Abstract
Background & Aims
It is recommended that patients with chronic hepatitis C virus (HCV) genotype 3 infections receive 24 weeks of treatment. A rapid virologic response (RVR, at week 4) predicts a sustained virologic response (SVR), although not all patients with an RVR achieve an SVR. We explored the relationships among hepatic steatosis, level of HCV RNA, relapse, and RVR in a phase 3 randomized controlled trial of 932 patients infected with HCV genotype 2 (n = 427) or 3 (n = 505) who received 24 weeks of therapy with interferon-α.
Methods
In patients with an RVR (HCV RNA <43 IU/mL), the presence of an SVR was modeled using multivariate logistic regression as a function of age, sex, weight, body-mass index, insulin resistance, steatosis, and levels of γ-glutamyl transpeptidase, alanine transaminase, liver fibrosis, and baseline HCV RNA.
Results
RVR, SVR, and relapse rates among patients with HCV genotype 3 were 79.6%, 79.2%, and 15.6%, respectively; corresponding rates among patients with HCV genotype 2 were 86.7%, 84.3%, and 10.1%. An RVR had high predictive value for an SVR in patients with HCV genotypes 2 (88.9%) and 3 (88.1%).
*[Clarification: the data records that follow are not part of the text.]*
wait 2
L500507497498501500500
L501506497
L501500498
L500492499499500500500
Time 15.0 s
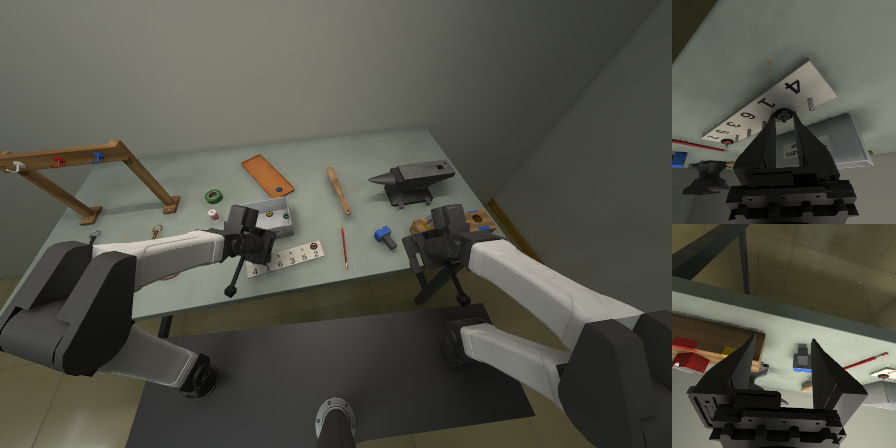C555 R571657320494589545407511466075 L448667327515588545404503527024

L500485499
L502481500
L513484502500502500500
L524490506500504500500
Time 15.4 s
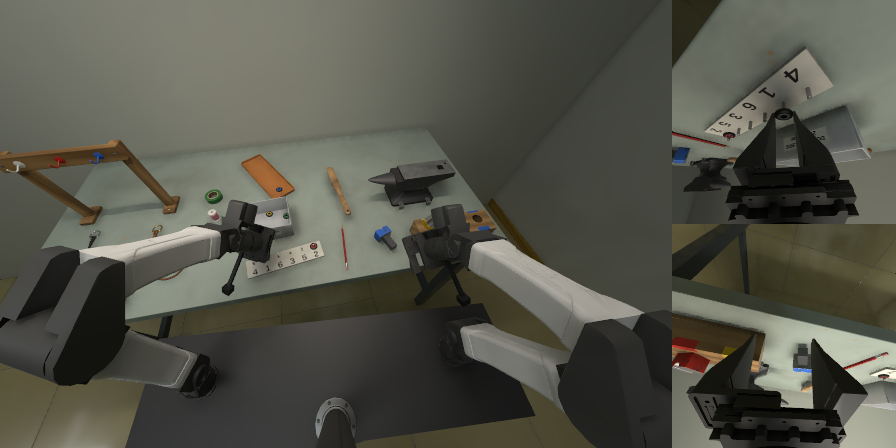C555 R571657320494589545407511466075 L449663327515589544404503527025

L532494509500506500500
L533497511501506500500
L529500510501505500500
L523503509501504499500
The strongest independent predictors of relapse in patients with genotype 3 and an RVR were steatosis (odds ratio 3.0; P=.003) and HCV RNA ≥400,000 IU/mL (2.5; P=.04). Relapse rates in patients with steatosis were 17.4% and 20.9% for low and high baseline levels of HCV RNA, respectively; corresponding rates in those without steatosis were 2.5% and 8.8%.
Conclusions
Steatosis was associated with significantly higher rates of relapse, irrespective of viral load, in patients infected with HCV genotype 3 who had an RVR. Further studies are needed to determine if longer treatment durations are effective in patients with an RVR and these risk factors.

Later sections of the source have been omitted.